MiniBooNE Probes the Nucleus with Muon Neutrinos

Scientists working on the MiniBooNE experiment at Fermi National Accelerator Laboratory (CSA CSM) report that they were able to identify exactly-known-energy muon neutrinos hitting the atoms at the heart of the particle detector. The result, published in Physical Review Letters, eliminates a major source of uncertainty when testing theoretical models of neutrino interactions and neutrino oscillations, according to the team.

“The issue of neutrino energy is so important,” says Joshua Spitz, assistant professor at the University of Michigan and co-leader of the team that made the discovery, along with Joseph Grange at Argonne National Laboratory (CSA CSM). “It is extraordinarily rare to know the energy of a neutrino and how much energy it transfers to the target atom. For neutrino-based studies of nuclei, this is the first time it has been achieved.”

The tiny particles known as neutrinos are an excellent tool to study the inner workings of atomic nuclei. Unlike electrons or protons, neutrinos have no electric charge, and they interact with an atom’s core only via the weak nuclear force. It makes them a unique tool for probing the building blocks of matter. But the challenge is that neutrinos are hard to produce and detect, and it is very difficult to determine the energy that a neutrino has when it hits an atom. To learn more about nuclei, physicists shoot particles at atoms and measure how they collide and scatter. If the energy of a particle is sufficiently large, a nucleus hit by the particle can break apart and reveal information about the subatomic forces that bind the nucleus together.

To get the most accurate measurements, scientists need to know the exact energy of the particle breaking up the atom. That, however, is almost never possible when doing experiments with neutrinos.

Like other muon neutrino experiments, MiniBooNE uses a beam that comprises muon neutrinos with a range of energies. Since neutrinos have no electric charge, scientists have no “filter” that allows them to select neutrinos with a specific energy. MiniBooNE scientists, however, came up with a clever way to identify the energy of a subset of the muon neutrinos hitting their detector. The team realized that the experiment receives some muon neutrinos that have the exact energy of 236 million electronvolts (MeV). These neutrinos stem from the decay of kaons at rest about 86 meters from the MiniBooNE detector emerging from the aluminum core of the particle absorber of the NuMI beamline that built for other experiments at Fermilab.

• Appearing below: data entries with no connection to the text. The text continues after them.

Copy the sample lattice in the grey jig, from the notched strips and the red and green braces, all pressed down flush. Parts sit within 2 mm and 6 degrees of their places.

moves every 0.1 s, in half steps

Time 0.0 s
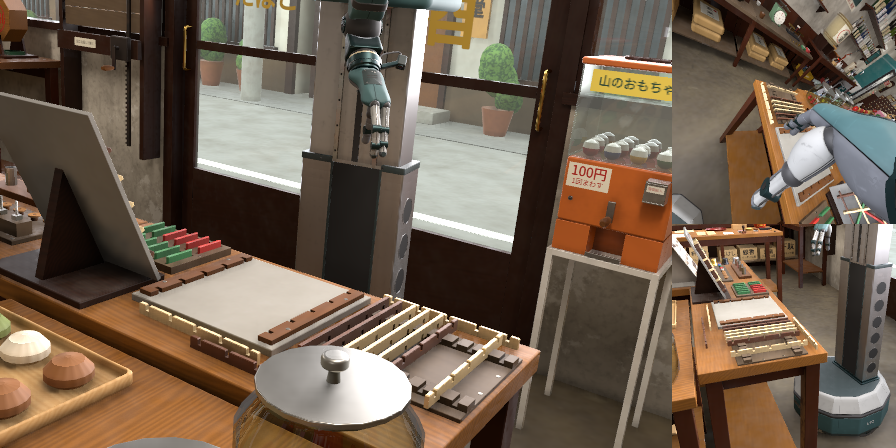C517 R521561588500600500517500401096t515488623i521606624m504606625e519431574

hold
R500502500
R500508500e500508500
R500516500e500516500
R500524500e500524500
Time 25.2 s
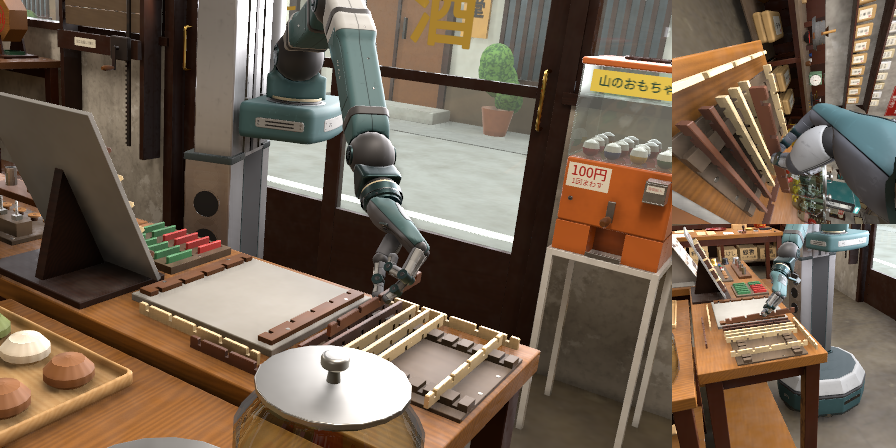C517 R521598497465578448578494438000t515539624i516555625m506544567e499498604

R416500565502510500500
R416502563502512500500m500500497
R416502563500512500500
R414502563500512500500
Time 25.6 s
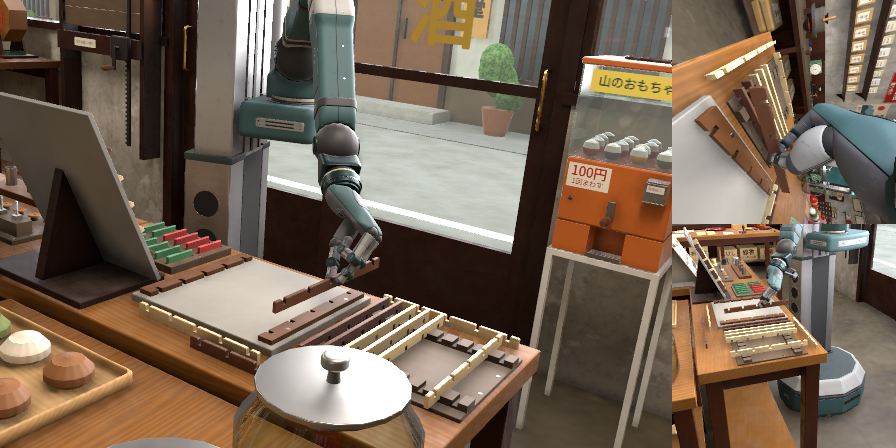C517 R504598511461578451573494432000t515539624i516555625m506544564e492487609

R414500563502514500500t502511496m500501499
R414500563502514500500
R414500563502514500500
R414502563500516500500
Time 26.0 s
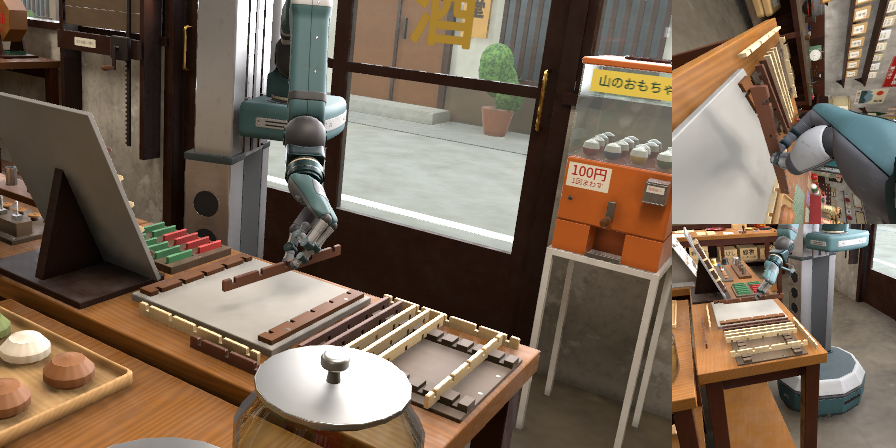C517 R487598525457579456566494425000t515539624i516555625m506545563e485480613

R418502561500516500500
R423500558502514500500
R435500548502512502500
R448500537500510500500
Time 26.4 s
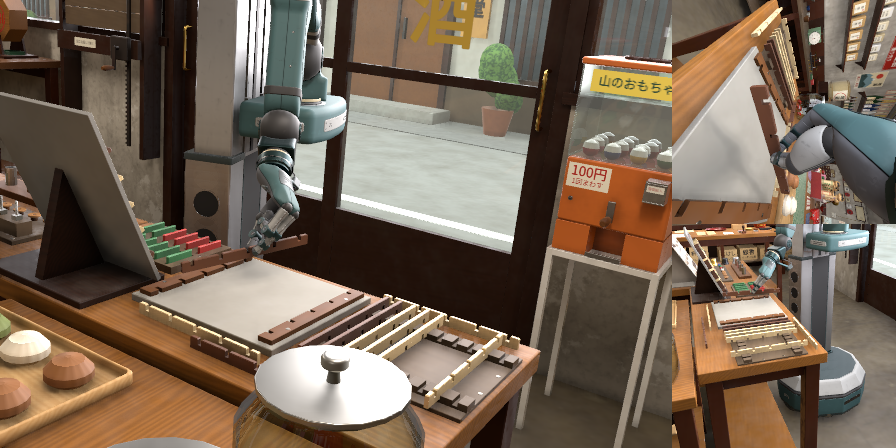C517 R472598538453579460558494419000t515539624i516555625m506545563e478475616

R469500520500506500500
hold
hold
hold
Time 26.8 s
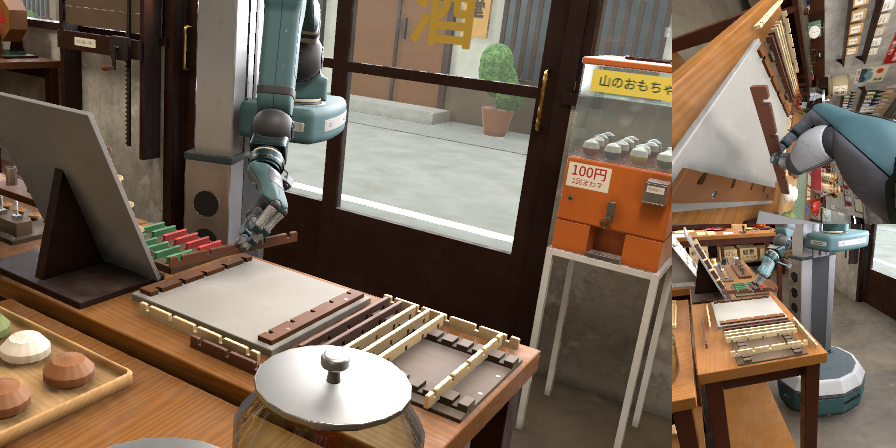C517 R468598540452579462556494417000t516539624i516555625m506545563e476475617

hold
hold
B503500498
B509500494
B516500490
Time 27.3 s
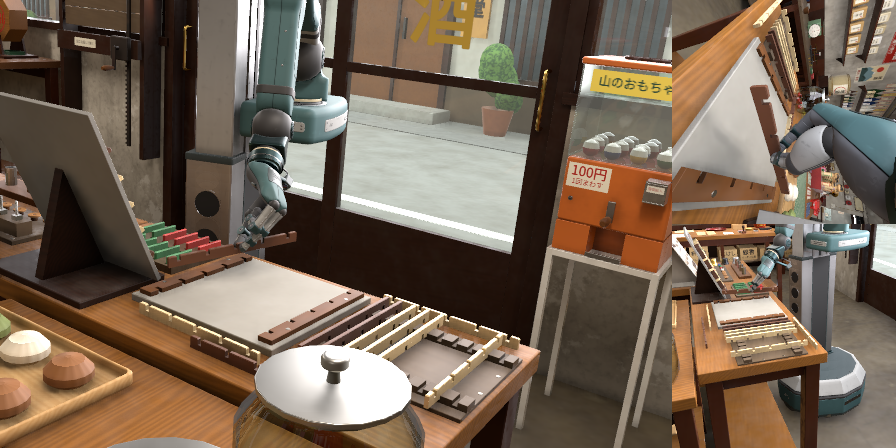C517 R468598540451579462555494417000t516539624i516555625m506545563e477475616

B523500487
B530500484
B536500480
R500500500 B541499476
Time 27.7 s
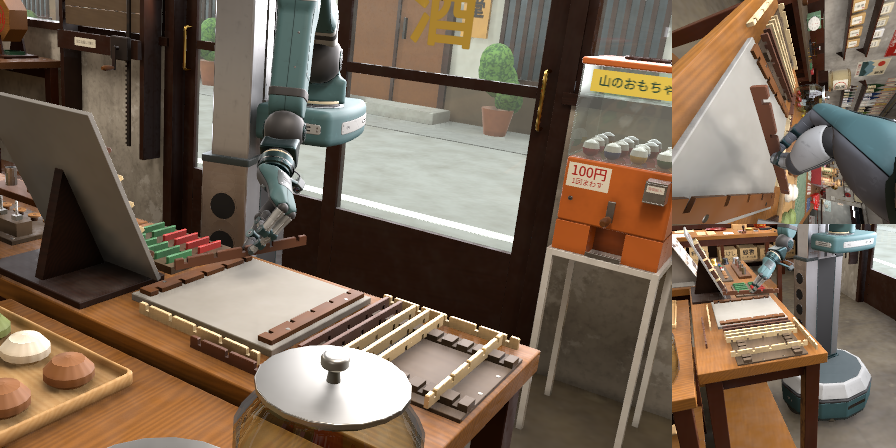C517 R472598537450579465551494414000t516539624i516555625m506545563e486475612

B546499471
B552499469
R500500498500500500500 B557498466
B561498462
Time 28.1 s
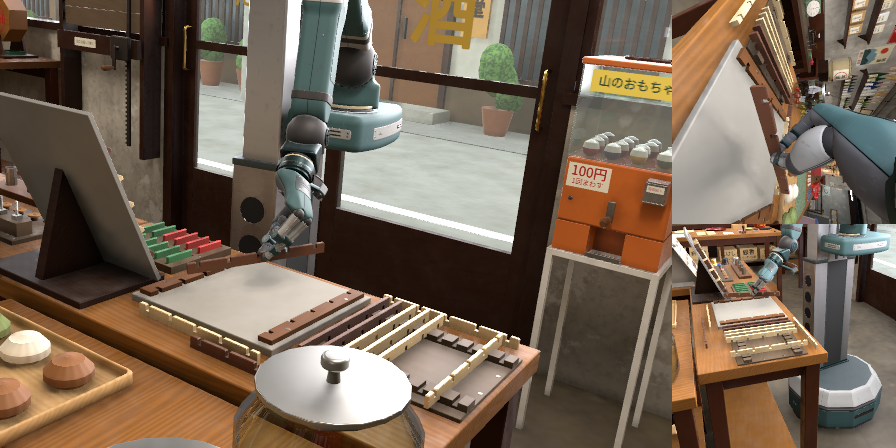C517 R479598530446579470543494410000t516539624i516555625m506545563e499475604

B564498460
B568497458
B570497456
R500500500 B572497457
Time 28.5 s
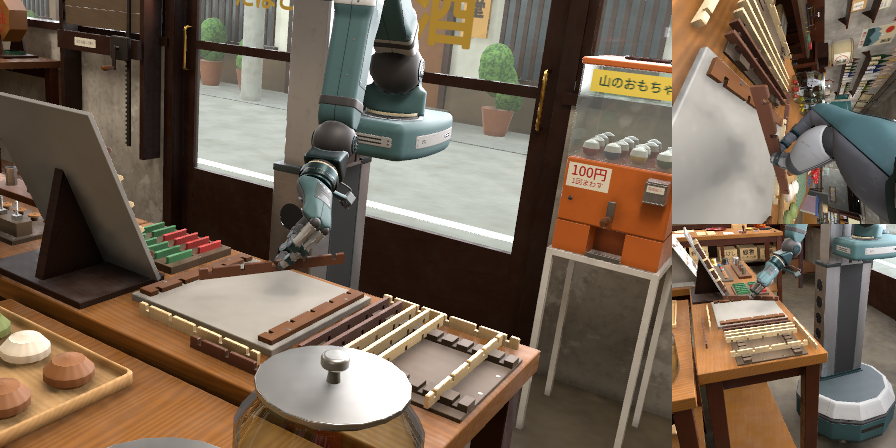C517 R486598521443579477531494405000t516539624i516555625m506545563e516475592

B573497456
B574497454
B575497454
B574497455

Energetic kaons decay into muon neutrinos with a range of energies. The trick is to identify muon neutrinos that emerge from the decay of kaons at rest. Conservation of energy and momentum then require that all muon neutrinos emerging from the kaon-at-rest decay have to have exactly the energy of 236 MeV.

“It is not often in neutrino physics that you know the energy of the incoming neutrino,” says MiniBooNE co-spokesperson Richard Van De Water of Los Alamos National Laboratory. “With the first observation by MiniBooNE of monoenergetic muon neutrinos from kaon decay, we can study the charged current interactions with a known probe that enable theorists to improve their cross section models. This is important work for the future short- and long-baseline neutrino programs at Fermilab.”

The analysis was conducted with data collected from 2009 to 2011. “The result is notable,” says Rex Tayloe, co-spokesperson of the MiniBooNE collaboration and professor of physics at Indiana University Bloomington. “We were able to extract this result because of the well-understood MiniBooNE detector and our previous careful studies of neutrino interactions over 15 years of data collection.”

Spitz and his colleagues already are working on the next monoenergetic neutrino result. A second neutrino detector located near MiniBooNE, called MicroBooNE, also receives muon neutrinos from the NuMI absorber, 102 meters away. Since MicroBooNE uses liquid-argon technology to record neutrino interactions, Spitz is optimistic that the MicroBooNE data will provide even more information.

“MicroBooNE will provide more precise measurements of this known-energy neutrino,” he says. “The results will be extremely valuable for future neutrino oscillation experiments.”